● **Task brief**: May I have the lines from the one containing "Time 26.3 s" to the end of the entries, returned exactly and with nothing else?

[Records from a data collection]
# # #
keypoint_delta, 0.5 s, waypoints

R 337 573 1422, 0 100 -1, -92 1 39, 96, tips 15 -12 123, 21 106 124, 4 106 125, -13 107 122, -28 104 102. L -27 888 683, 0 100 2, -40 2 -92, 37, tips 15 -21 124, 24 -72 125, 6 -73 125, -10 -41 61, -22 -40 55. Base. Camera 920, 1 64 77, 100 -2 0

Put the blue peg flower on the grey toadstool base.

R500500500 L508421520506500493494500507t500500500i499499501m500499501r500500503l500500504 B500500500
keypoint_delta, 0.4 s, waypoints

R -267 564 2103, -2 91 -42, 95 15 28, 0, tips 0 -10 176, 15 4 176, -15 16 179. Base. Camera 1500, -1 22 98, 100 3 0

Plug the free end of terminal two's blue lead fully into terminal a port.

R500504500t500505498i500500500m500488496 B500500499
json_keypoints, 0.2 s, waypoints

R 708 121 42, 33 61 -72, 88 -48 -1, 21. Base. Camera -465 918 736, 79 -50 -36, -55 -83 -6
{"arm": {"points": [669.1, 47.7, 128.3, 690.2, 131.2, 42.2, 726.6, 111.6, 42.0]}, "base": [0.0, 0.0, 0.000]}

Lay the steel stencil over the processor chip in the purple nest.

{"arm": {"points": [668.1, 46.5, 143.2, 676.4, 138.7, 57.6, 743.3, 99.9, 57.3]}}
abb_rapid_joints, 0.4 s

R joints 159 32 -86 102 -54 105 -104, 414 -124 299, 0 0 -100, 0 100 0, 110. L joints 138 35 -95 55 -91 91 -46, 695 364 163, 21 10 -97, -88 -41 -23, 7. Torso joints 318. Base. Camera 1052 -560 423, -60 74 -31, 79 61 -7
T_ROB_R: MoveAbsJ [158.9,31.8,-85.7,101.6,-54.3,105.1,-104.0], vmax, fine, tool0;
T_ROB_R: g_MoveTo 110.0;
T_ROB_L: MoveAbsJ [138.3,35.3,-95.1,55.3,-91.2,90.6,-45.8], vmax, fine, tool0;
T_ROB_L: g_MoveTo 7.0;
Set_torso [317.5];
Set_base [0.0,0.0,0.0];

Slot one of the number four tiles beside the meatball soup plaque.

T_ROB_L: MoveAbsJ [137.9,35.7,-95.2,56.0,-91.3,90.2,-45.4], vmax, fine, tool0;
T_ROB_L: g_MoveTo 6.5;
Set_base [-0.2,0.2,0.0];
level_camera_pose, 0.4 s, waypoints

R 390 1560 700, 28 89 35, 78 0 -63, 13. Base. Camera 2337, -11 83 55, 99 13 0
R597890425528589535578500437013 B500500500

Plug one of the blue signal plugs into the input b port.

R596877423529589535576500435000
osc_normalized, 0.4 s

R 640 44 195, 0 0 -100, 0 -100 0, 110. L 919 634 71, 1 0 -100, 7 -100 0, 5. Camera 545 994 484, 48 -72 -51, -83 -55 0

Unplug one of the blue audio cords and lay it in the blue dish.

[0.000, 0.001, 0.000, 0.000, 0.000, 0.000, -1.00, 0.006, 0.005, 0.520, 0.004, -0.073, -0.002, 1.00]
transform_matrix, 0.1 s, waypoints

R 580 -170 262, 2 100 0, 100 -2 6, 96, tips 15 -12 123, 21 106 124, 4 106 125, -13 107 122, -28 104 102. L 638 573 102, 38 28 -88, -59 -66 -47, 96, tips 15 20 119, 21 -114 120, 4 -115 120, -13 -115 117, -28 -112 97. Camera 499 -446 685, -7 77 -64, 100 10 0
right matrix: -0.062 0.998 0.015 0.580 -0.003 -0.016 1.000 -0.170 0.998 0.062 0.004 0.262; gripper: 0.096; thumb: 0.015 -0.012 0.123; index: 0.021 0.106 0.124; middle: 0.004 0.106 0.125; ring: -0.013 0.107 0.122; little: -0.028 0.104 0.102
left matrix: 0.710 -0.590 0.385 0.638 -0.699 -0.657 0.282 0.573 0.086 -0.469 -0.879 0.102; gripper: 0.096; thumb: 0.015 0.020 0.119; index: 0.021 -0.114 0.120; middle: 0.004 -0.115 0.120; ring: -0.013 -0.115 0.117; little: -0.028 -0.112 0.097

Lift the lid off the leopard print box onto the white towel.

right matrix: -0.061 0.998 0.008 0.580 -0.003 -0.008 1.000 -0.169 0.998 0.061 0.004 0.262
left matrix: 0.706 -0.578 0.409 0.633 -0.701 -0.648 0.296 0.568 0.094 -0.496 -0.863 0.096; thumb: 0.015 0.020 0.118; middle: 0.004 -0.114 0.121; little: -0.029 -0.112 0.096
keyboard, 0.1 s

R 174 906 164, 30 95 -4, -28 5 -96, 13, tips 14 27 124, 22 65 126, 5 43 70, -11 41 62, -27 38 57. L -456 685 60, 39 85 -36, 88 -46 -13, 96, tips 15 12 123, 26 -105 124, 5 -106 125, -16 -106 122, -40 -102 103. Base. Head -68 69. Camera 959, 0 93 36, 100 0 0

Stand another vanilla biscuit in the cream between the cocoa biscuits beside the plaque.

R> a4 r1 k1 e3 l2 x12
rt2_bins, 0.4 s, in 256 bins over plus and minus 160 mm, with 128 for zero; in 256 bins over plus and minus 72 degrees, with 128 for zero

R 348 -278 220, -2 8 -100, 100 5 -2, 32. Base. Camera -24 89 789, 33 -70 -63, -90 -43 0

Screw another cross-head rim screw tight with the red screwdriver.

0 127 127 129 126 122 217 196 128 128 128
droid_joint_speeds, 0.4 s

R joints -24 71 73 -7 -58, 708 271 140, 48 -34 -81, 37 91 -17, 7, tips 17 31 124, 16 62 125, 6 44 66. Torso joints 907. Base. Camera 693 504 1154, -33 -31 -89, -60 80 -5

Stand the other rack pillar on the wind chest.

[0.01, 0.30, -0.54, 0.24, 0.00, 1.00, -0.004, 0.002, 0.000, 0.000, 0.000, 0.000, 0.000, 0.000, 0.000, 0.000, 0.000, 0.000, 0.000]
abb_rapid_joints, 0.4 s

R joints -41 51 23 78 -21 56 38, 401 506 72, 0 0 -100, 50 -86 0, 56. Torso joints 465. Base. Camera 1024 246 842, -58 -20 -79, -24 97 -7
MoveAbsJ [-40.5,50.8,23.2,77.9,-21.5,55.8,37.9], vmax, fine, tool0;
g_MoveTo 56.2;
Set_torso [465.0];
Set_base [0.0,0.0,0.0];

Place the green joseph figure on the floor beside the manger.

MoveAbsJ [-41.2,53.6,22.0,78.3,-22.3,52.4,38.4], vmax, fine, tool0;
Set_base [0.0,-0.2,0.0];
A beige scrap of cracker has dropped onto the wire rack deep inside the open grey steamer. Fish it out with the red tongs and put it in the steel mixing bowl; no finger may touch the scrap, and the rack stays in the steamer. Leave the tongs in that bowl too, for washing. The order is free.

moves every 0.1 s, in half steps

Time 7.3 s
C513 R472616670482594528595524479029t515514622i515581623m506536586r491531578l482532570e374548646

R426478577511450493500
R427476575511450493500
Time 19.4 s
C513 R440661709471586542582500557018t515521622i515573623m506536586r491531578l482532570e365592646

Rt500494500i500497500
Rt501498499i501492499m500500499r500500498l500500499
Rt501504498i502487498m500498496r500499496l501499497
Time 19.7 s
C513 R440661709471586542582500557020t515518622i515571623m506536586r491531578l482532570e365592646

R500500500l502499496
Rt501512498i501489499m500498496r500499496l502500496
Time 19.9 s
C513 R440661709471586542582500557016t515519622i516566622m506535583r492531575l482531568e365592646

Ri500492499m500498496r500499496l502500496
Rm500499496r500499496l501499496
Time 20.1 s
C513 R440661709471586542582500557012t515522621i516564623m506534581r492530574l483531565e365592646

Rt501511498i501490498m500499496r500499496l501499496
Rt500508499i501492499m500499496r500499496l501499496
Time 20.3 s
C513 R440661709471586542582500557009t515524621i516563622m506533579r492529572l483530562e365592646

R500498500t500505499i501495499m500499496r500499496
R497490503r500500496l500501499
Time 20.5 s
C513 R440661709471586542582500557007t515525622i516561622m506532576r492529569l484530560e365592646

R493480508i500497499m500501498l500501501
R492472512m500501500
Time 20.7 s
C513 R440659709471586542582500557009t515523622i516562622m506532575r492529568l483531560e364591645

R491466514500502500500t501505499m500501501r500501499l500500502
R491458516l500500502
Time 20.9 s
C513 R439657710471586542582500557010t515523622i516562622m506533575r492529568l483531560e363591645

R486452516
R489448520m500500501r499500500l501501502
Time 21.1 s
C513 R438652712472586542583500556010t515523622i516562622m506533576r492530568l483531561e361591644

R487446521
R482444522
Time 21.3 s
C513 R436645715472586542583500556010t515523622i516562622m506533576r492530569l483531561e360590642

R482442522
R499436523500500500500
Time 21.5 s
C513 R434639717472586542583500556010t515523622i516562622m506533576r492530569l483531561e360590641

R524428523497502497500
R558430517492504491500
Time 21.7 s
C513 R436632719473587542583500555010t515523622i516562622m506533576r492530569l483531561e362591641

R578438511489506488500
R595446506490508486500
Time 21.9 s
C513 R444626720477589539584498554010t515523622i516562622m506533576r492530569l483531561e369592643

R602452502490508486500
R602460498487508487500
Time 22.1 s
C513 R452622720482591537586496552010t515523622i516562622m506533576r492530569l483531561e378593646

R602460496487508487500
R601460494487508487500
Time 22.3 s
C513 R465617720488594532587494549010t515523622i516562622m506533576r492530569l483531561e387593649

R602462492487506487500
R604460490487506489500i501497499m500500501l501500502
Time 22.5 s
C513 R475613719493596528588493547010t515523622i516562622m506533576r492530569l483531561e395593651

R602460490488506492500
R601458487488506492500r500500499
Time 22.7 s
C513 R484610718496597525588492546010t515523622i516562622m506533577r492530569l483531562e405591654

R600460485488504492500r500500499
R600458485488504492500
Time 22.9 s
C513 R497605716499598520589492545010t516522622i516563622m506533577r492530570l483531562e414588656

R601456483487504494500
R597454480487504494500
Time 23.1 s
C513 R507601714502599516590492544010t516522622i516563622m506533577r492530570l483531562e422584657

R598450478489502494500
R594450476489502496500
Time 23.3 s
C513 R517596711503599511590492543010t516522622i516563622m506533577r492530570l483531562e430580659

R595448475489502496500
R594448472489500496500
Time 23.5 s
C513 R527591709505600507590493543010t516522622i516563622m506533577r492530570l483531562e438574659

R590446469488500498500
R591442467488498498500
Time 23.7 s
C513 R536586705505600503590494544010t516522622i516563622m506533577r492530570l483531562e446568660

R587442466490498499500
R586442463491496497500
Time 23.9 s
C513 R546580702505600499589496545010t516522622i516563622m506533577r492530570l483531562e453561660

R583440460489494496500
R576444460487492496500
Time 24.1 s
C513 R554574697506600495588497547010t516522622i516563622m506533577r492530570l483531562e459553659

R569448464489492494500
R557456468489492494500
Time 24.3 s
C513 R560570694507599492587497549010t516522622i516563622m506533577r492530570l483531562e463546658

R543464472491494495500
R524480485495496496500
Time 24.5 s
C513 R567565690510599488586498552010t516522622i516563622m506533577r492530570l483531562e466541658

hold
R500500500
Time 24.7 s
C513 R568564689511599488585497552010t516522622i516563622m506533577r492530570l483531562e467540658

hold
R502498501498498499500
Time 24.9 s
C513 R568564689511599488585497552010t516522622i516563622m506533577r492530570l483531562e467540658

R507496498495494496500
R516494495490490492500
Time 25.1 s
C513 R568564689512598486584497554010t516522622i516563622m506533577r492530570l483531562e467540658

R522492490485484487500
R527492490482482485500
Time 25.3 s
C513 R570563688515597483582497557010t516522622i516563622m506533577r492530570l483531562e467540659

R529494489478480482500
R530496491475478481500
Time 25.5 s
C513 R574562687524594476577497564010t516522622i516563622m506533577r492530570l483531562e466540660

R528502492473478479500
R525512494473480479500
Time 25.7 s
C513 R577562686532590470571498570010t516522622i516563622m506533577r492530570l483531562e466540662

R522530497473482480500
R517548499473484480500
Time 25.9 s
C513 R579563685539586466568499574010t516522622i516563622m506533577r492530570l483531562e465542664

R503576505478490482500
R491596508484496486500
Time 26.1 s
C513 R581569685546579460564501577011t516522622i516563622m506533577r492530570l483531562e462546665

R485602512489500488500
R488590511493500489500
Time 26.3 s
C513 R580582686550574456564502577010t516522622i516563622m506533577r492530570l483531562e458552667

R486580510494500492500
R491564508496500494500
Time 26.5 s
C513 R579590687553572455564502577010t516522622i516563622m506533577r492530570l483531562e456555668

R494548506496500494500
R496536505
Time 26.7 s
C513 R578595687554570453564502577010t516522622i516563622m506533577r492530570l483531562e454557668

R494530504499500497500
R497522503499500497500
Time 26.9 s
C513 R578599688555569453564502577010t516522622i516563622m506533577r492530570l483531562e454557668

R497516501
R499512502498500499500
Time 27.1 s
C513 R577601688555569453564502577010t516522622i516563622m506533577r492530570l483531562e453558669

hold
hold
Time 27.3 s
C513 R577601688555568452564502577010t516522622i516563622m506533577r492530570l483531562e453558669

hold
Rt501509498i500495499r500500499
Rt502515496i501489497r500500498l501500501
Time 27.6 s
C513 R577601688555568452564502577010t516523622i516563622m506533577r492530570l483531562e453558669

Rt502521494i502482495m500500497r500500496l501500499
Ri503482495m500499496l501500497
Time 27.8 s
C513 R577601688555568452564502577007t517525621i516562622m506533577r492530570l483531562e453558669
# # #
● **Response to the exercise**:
Time 26.3 s
C513 R580582686550574456564502577010t516522622i516563622m506533577r492530570l483531562e458552667

R486580510494500492500
R491564508496500494500
Time 26.5 s
C513 R579590687553572455564502577010t516522622i516563622m506533577r492530570l483531562e456555668

R494548506496500494500
R496536505
Time 26.7 s
C513 R578595687554570453564502577010t516522622i516563622m506533577r492530570l483531562e454557668

R494530504499500497500
R497522503499500497500
Time 26.9 s
C513 R578599688555569453564502577010t516522622i516563622m506533577r492530570l483531562e454557668

R497516501
R499512502498500499500
Time 27.1 s
C513 R577601688555569453564502577010t516522622i516563622m506533577r492530570l483531562e453558669

hold
hold
Time 27.3 s
C513 R577601688555568452564502577010t516522622i516563622m506533577r492530570l483531562e453558669

hold
Rt501509498i500495499r500500499
Rt502515496i501489497r500500498l501500501
Time 27.6 s
C513 R577601688555568452564502577010t516523622i516563622m506533577r492530570l483531562e453558669

Rt502521494i502482495m500500497r500500496l501500499
Ri503482495m500499496l501500497
Time 27.8 s
C513 R577601688555568452564502577007t517525621i516562622m506533577r492530570l483531562e453558669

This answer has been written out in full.